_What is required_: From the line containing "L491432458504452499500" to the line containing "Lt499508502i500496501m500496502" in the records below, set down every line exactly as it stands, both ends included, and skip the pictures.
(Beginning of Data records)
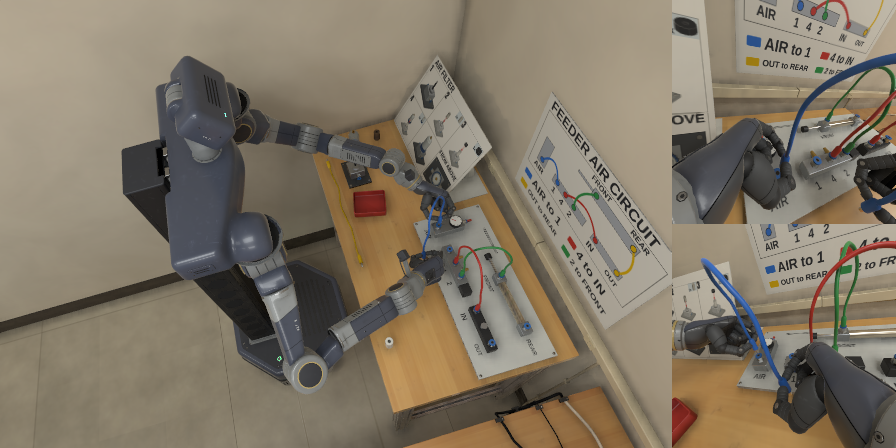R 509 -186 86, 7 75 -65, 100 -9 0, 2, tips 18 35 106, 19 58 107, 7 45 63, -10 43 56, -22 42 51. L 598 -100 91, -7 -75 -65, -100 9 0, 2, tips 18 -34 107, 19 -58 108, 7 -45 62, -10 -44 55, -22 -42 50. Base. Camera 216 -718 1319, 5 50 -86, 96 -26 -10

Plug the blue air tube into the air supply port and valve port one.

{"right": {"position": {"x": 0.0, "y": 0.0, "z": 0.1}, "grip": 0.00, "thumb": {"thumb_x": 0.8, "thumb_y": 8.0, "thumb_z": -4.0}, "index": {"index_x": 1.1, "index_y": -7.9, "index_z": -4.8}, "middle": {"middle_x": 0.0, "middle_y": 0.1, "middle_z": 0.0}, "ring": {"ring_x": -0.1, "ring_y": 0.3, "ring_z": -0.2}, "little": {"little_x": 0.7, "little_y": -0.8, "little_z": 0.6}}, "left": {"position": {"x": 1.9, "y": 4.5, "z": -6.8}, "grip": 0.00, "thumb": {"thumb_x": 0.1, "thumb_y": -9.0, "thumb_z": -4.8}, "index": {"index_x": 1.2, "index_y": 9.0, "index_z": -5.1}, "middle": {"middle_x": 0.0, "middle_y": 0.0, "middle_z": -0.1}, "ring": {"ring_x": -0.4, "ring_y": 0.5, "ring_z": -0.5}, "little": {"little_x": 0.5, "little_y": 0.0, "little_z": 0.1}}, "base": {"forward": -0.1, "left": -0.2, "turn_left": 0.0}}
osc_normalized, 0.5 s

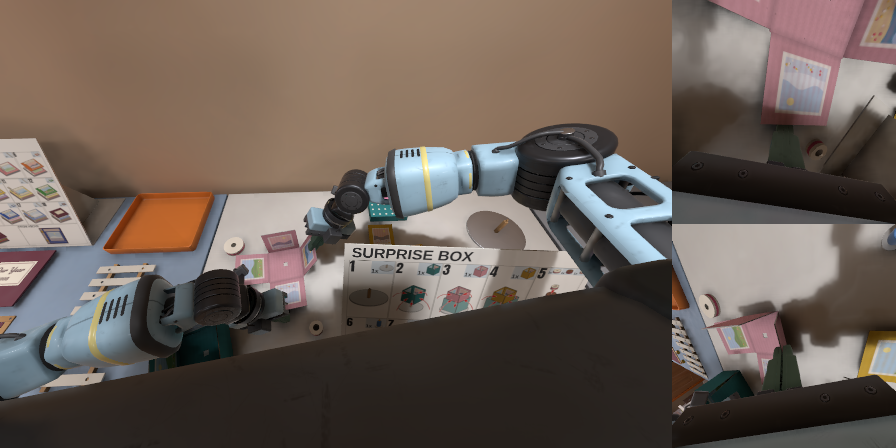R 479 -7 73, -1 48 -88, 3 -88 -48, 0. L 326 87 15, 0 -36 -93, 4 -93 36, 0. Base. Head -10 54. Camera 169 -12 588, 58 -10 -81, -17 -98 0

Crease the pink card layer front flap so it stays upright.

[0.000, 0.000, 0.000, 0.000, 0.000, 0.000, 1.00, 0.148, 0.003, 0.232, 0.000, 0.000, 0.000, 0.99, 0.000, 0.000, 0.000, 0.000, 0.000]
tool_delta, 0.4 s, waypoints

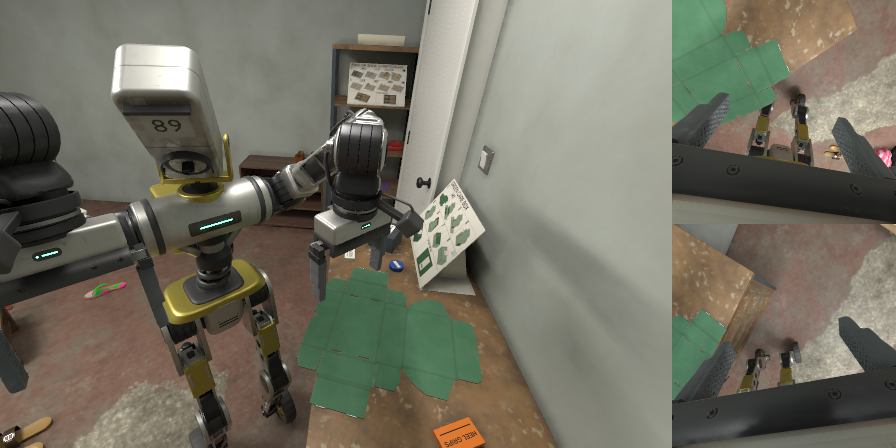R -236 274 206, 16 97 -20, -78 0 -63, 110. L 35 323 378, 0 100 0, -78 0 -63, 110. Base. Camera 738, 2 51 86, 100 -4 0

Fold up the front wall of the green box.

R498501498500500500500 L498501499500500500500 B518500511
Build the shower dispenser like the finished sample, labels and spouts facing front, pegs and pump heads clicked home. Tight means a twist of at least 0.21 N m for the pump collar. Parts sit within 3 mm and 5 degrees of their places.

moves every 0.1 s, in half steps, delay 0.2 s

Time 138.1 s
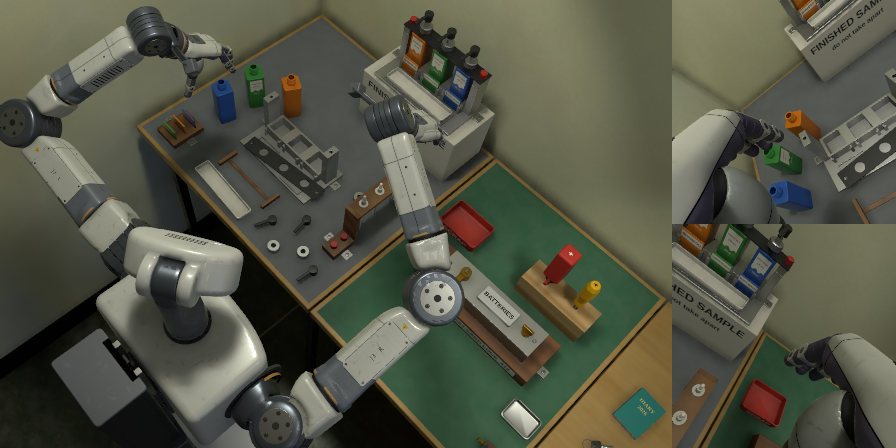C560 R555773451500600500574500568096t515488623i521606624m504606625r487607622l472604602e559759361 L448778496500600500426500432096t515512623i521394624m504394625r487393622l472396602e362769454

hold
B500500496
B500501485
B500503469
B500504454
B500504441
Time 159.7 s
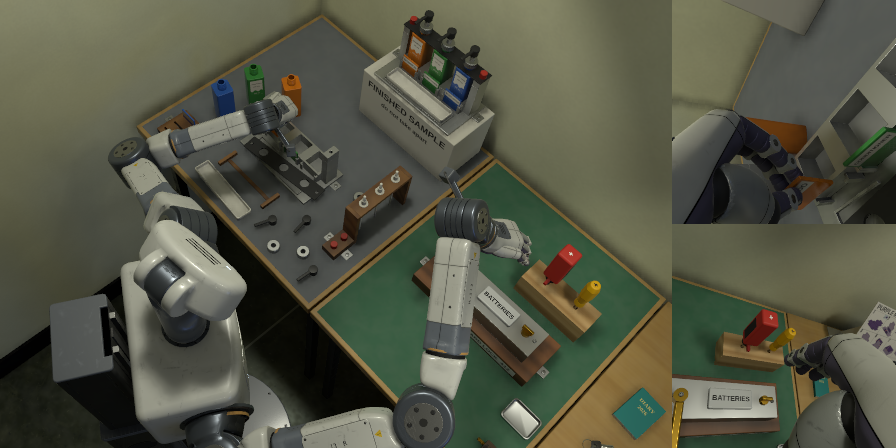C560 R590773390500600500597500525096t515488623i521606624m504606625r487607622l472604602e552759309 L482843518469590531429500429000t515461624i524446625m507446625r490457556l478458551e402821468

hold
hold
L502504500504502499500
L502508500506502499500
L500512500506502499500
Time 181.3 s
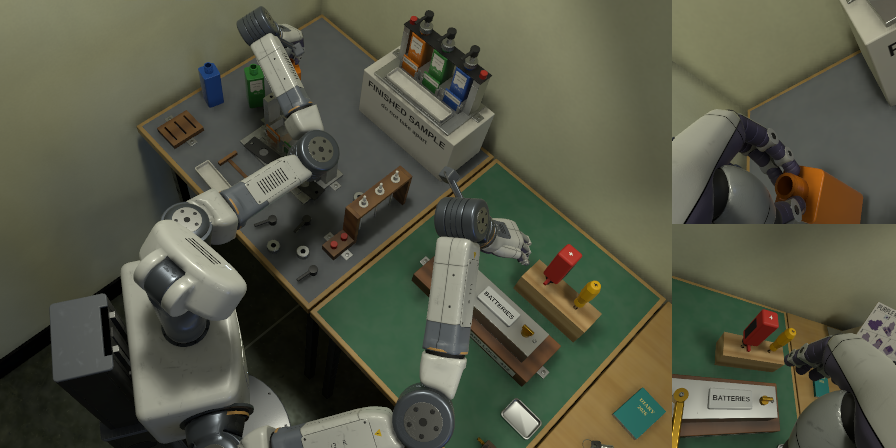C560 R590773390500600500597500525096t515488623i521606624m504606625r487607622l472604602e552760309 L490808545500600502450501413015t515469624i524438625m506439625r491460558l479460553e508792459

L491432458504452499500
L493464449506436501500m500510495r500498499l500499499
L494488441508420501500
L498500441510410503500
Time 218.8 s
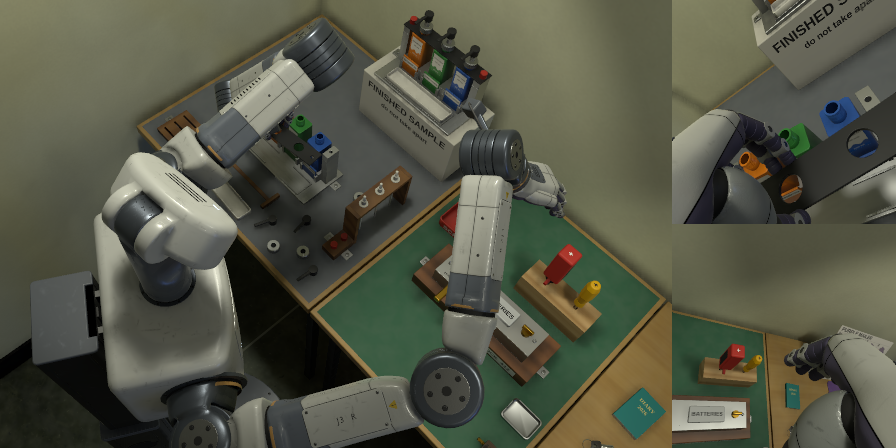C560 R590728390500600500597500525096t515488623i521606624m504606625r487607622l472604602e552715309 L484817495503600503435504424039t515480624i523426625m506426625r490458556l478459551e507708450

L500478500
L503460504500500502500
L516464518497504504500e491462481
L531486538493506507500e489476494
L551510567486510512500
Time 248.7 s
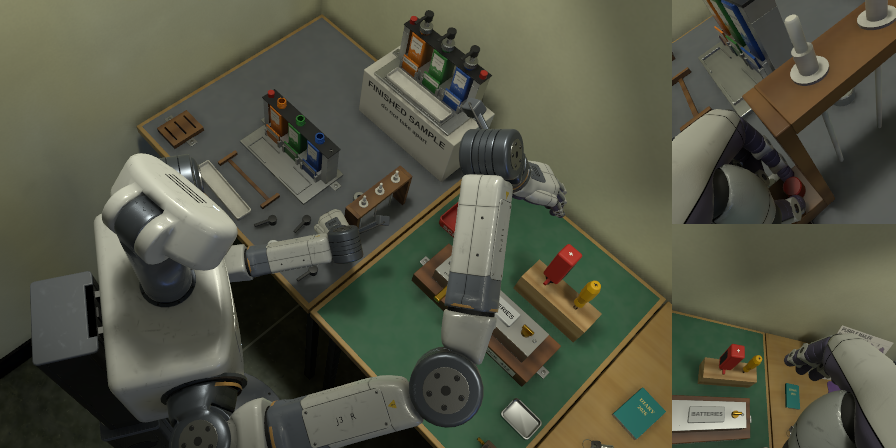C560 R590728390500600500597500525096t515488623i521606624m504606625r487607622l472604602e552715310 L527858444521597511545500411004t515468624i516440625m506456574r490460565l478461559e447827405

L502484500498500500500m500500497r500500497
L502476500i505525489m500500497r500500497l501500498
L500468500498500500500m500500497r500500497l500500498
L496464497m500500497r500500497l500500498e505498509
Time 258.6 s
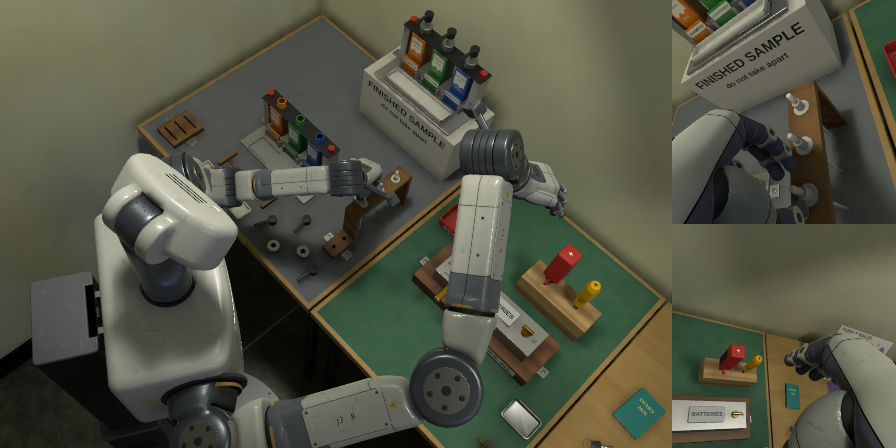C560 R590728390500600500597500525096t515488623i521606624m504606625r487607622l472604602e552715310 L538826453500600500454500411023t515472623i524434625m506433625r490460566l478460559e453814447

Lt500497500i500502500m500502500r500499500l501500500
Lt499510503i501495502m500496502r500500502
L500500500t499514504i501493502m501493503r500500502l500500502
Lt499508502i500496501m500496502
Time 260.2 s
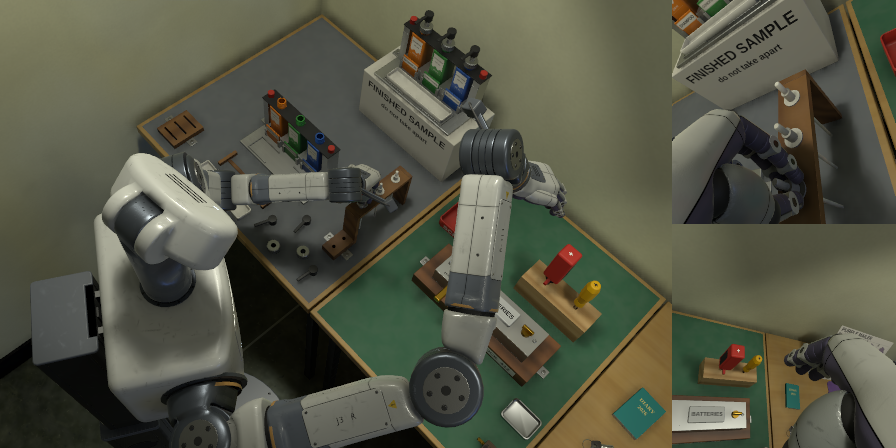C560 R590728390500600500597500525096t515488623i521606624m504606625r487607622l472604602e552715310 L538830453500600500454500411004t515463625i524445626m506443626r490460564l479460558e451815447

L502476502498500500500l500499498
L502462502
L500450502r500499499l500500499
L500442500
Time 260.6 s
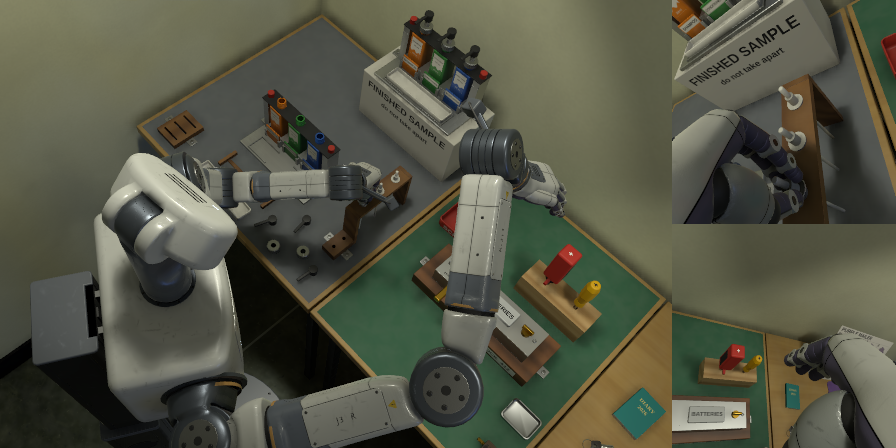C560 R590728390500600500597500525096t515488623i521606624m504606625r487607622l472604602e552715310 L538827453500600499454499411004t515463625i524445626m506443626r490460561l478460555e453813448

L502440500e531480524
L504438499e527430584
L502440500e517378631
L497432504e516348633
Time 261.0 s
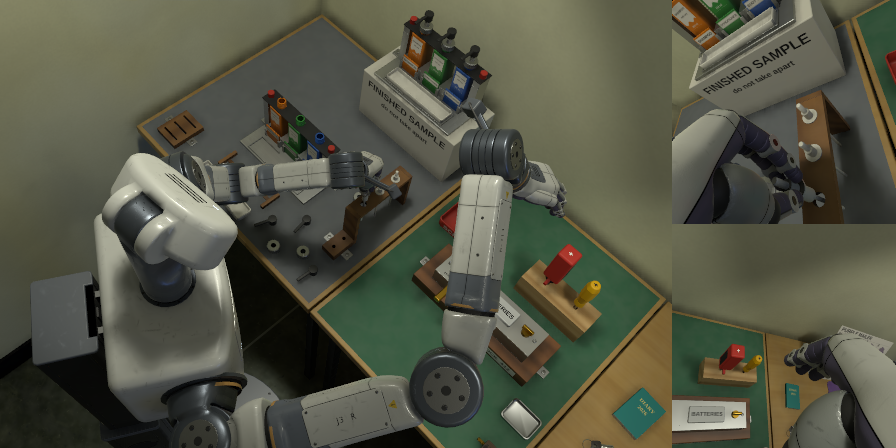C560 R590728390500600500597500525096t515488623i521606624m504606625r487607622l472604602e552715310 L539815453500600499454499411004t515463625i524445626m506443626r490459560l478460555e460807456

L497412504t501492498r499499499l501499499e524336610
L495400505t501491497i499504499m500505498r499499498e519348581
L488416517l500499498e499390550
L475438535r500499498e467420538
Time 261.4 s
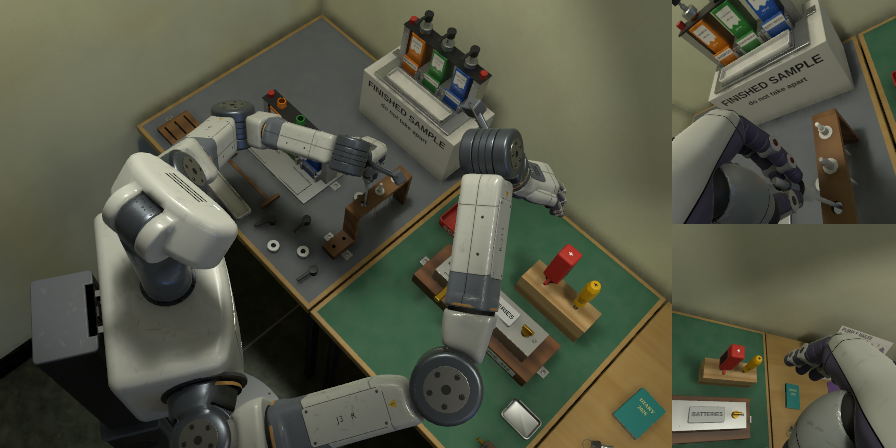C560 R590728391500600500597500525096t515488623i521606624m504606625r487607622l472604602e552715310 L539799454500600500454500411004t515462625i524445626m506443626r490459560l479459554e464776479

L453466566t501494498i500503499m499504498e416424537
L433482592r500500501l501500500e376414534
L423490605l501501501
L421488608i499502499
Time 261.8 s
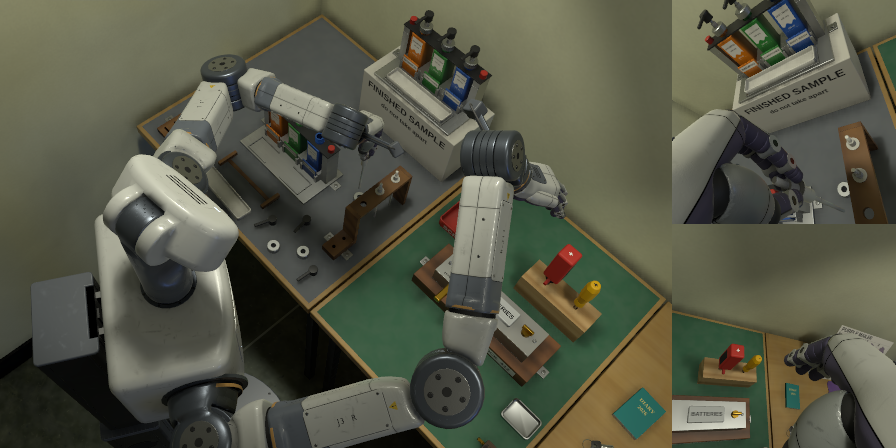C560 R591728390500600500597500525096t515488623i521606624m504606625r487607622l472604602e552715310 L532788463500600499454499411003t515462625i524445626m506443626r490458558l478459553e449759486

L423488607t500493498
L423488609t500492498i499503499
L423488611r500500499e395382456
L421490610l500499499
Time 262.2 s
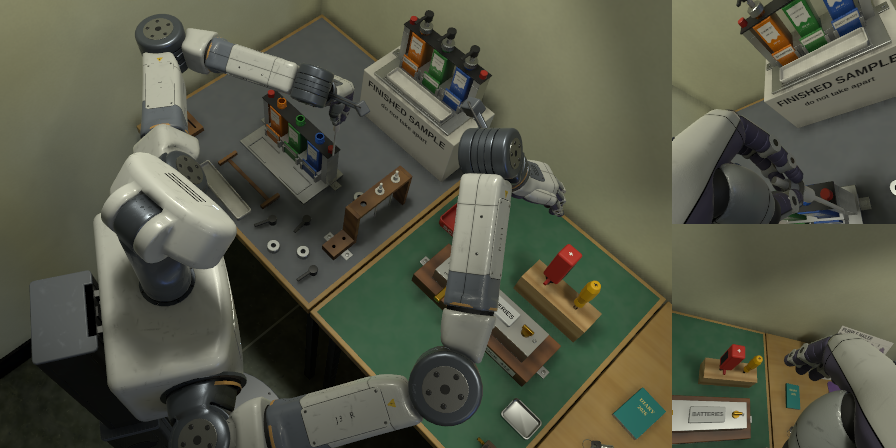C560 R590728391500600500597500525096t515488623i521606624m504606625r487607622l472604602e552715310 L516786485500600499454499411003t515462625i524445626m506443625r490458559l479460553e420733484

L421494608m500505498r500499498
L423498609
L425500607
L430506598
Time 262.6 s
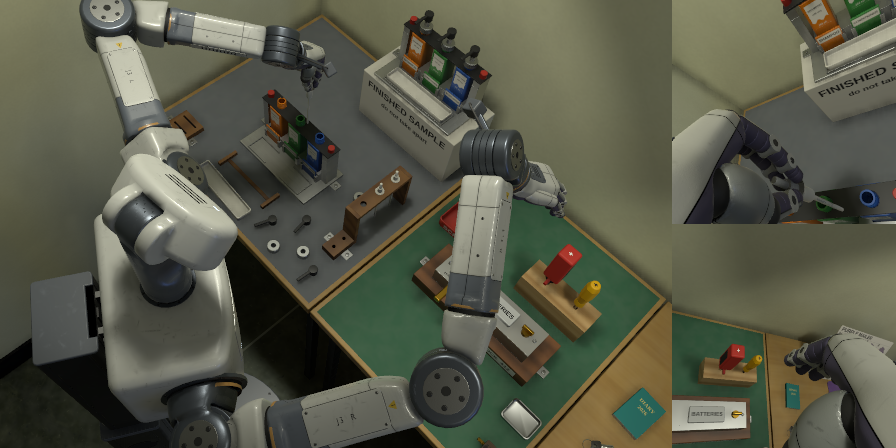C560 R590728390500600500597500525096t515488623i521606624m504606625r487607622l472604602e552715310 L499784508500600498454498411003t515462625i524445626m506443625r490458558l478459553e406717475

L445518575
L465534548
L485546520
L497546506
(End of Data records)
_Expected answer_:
L491432458504452499500
L493464449506436501500m500510495r500498499l500499499
L494488441508420501500
L498500441510410503500
Time 218.8 s
C560 R590728390500600500597500525096t515488623i521606624m504606625r487607622l472604602e552715309 L484817495503600503435504424039t515480624i523426625m506426625r490458556l478459551e507708450

L500478500
L503460504500500502500
L516464518497504504500e491462481
L531486538493506507500e489476494
L551510567486510512500
Time 248.7 s
C560 R590728390500600500597500525096t515488623i521606624m504606625r487607622l472604602e552715310 L527858444521597511545500411004t515468624i516440625m506456574r490460565l478461559e447827405

L502484500498500500500m500500497r500500497
L502476500i505525489m500500497r500500497l501500498
L500468500498500500500m500500497r500500497l500500498
L496464497m500500497r500500497l500500498e505498509
Time 258.6 s
C560 R590728390500600500597500525096t515488623i521606624m504606625r487607622l472604602e552715310 L538826453500600500454500411023t515472623i524434625m506433625r490460566l478460559e453814447

Lt500497500i500502500m500502500r500499500l501500500
Lt499510503i501495502m500496502r500500502
L500500500t499514504i501493502m501493503r500500502l500500502
Lt499508502i500496501m500496502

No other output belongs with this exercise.